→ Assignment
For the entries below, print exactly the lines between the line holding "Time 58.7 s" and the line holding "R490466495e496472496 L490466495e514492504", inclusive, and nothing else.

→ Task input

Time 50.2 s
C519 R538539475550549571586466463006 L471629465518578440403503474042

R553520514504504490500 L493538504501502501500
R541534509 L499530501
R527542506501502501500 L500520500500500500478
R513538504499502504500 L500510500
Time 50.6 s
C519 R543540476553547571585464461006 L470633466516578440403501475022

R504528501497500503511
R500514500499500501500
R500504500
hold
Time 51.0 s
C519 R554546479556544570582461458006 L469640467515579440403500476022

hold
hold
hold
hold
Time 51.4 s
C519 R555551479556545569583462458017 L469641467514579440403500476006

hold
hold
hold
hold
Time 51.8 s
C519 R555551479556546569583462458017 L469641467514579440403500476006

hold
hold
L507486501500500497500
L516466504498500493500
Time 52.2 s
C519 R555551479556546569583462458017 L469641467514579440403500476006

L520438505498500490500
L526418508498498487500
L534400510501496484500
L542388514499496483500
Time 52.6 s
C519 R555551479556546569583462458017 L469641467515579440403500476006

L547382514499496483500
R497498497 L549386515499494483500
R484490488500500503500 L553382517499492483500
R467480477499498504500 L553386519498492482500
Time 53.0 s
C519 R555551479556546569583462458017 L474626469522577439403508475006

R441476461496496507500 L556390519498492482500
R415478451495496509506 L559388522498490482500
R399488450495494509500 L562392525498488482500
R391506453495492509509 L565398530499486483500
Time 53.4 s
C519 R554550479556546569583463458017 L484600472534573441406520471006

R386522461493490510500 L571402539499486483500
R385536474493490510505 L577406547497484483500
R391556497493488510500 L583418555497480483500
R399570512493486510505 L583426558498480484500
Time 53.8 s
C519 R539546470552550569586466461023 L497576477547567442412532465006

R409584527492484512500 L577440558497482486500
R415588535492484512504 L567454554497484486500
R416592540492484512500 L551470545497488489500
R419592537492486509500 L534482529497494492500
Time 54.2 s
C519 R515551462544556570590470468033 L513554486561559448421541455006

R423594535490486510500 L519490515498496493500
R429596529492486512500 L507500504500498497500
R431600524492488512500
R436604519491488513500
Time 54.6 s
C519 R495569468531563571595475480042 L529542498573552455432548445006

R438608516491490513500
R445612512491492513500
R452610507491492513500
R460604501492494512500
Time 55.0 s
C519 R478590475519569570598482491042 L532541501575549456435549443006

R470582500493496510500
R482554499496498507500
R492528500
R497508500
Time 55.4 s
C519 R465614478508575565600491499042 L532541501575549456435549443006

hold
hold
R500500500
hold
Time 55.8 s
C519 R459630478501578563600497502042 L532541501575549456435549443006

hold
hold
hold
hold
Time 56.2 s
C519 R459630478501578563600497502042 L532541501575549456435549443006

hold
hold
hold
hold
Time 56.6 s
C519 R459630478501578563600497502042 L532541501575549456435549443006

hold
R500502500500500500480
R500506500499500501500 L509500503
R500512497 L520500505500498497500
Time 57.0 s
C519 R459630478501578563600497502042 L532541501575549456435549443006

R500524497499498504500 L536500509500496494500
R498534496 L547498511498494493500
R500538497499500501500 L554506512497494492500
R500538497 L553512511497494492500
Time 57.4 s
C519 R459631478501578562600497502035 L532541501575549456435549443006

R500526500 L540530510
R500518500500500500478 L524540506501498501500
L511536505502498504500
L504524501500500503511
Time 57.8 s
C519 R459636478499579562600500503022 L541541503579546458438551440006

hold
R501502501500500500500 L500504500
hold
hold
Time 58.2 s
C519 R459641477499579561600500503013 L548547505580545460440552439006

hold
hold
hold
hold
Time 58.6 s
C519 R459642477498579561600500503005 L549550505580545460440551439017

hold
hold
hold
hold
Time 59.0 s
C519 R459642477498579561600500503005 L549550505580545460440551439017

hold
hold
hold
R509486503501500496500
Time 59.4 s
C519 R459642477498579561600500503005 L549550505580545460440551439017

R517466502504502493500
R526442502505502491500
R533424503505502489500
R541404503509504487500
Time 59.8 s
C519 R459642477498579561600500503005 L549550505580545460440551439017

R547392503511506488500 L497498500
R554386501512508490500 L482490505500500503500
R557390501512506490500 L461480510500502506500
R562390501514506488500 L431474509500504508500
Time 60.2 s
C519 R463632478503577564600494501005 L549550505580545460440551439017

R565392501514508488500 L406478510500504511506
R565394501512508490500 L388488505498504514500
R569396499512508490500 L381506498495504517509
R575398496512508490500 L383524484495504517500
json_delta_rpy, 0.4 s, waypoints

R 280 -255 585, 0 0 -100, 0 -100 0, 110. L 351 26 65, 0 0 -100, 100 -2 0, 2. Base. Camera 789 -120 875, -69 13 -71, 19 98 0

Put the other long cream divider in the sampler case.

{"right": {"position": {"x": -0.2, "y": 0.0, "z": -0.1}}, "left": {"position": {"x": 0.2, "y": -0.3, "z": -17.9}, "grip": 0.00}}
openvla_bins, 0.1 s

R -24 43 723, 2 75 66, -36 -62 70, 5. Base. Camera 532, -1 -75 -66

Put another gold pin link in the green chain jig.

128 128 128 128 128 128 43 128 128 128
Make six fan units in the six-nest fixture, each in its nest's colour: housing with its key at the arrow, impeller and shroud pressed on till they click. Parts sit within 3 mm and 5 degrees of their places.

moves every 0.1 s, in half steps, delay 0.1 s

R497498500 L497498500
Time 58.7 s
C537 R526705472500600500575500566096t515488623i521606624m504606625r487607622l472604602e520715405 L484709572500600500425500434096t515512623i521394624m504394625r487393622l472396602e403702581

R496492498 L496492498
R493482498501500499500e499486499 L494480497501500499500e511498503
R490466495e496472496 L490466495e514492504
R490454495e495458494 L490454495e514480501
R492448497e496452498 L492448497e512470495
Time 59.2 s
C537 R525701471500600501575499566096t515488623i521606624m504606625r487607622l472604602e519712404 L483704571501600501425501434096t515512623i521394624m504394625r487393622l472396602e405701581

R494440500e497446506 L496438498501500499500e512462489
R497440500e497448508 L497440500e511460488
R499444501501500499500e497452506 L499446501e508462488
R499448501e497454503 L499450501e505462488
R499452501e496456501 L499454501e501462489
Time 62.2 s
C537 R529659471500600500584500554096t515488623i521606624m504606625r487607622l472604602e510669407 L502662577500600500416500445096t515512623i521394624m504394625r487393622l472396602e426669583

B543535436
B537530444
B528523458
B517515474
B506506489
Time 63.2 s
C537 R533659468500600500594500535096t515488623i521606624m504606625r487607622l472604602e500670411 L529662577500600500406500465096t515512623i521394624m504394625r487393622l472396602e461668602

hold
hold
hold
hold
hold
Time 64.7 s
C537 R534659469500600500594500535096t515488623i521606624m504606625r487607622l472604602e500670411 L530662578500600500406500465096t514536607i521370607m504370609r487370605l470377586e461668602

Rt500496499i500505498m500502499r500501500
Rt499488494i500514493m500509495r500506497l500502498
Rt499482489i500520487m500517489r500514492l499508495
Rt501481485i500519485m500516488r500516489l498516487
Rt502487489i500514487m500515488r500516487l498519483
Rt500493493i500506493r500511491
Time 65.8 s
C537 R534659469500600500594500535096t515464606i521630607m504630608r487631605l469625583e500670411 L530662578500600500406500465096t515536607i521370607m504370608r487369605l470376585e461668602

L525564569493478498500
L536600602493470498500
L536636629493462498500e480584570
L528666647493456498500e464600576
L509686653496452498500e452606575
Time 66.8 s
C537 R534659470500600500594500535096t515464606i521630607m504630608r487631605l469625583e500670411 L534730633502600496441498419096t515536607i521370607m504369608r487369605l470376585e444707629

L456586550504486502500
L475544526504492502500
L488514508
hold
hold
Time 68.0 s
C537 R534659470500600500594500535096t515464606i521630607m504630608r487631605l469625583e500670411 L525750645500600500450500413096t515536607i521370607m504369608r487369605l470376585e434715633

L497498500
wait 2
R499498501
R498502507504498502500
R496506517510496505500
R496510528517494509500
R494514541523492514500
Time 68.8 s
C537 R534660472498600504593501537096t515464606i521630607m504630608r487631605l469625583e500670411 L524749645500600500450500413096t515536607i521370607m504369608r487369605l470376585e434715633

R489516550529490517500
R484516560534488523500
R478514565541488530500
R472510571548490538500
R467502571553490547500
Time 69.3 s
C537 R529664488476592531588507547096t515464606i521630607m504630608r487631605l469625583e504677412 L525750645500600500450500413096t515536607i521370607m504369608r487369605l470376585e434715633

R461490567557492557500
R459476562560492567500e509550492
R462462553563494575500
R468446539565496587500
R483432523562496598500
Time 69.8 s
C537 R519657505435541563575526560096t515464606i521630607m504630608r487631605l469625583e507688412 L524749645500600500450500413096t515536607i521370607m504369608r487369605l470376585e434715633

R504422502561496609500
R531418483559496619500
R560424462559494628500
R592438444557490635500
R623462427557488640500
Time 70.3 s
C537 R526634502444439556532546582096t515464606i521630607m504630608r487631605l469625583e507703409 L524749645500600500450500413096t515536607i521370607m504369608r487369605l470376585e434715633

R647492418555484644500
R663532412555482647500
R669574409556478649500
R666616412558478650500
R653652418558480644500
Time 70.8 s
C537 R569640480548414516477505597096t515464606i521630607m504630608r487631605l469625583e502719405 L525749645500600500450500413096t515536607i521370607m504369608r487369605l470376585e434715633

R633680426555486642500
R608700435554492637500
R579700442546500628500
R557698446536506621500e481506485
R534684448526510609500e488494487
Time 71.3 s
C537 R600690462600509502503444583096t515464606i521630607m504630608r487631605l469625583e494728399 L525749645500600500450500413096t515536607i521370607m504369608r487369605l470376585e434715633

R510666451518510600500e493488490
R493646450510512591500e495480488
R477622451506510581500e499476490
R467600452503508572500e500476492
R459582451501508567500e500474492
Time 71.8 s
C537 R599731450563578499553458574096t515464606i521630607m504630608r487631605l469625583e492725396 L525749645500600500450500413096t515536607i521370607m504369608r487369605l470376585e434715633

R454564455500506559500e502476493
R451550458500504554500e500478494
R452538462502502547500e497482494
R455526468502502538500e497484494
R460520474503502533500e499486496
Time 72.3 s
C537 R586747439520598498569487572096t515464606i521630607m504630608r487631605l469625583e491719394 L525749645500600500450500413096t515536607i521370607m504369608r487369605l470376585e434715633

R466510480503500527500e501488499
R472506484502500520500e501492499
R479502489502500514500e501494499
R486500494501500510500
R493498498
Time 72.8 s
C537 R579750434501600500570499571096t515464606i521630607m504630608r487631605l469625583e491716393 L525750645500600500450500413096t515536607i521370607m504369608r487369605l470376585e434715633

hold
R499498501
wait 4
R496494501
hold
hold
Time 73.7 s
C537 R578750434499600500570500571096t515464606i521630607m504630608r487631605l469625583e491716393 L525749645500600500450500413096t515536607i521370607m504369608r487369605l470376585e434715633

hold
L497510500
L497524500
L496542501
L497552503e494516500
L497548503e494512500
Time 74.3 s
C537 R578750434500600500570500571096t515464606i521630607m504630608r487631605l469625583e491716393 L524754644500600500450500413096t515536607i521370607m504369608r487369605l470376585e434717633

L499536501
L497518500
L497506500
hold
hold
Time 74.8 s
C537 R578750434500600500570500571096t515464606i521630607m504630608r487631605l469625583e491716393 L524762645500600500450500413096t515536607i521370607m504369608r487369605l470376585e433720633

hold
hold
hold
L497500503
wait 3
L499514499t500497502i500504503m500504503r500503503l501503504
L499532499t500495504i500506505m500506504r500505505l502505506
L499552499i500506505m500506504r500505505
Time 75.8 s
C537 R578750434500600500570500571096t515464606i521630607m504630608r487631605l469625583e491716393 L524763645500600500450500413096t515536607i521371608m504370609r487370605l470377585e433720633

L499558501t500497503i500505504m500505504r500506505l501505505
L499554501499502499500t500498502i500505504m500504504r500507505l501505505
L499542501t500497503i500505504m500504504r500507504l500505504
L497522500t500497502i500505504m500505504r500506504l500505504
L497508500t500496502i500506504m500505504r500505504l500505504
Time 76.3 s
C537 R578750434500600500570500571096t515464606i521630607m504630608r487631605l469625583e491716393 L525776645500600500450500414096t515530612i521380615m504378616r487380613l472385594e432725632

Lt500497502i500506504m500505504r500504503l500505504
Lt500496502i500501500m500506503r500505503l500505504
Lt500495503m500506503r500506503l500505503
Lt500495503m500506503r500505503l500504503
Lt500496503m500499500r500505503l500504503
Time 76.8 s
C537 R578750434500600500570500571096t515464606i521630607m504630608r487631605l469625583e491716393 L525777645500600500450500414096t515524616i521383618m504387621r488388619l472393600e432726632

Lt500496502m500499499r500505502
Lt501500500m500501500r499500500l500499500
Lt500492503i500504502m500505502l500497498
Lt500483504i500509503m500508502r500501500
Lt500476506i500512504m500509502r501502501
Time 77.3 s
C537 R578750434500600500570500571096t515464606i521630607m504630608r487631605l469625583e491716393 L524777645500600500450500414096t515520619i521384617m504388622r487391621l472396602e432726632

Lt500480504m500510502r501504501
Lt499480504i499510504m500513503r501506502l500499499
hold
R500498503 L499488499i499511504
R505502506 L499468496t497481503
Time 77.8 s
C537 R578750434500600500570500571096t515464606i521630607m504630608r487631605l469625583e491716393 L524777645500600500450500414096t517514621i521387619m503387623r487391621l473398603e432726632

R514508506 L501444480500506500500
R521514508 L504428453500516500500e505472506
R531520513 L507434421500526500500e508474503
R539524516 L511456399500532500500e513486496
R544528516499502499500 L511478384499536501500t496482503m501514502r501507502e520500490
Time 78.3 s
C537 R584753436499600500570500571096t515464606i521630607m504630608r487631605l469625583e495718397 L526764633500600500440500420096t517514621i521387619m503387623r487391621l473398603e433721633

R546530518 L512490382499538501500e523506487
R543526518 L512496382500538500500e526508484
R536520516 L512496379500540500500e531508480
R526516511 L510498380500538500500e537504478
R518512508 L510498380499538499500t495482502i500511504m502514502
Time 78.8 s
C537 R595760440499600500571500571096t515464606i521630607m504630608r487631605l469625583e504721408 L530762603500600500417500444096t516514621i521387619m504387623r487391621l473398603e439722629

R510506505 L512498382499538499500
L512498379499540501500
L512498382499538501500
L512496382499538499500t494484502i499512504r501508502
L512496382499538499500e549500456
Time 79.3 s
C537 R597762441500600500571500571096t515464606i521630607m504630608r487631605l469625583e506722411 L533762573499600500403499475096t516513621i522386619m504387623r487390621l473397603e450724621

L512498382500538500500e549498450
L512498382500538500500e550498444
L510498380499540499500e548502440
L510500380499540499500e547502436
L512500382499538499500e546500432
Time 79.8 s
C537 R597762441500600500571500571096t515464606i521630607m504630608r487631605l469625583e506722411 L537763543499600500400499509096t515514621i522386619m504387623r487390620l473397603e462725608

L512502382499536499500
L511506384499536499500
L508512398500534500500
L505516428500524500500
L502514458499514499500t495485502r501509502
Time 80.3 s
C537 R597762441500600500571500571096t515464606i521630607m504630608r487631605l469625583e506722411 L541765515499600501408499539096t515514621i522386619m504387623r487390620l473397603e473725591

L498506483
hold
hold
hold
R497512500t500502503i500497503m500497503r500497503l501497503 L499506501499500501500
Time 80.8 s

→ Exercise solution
Time 58.7 s
C537 R526705472500600500575500566096t515488623i521606624m504606625r487607622l472604602e520715405 L484709572500600500425500434096t515512623i521394624m504394625r487393622l472396602e403702581

R496492498 L496492498
R493482498501500499500e499486499 L494480497501500499500e511498503
R490466495e496472496 L490466495e514492504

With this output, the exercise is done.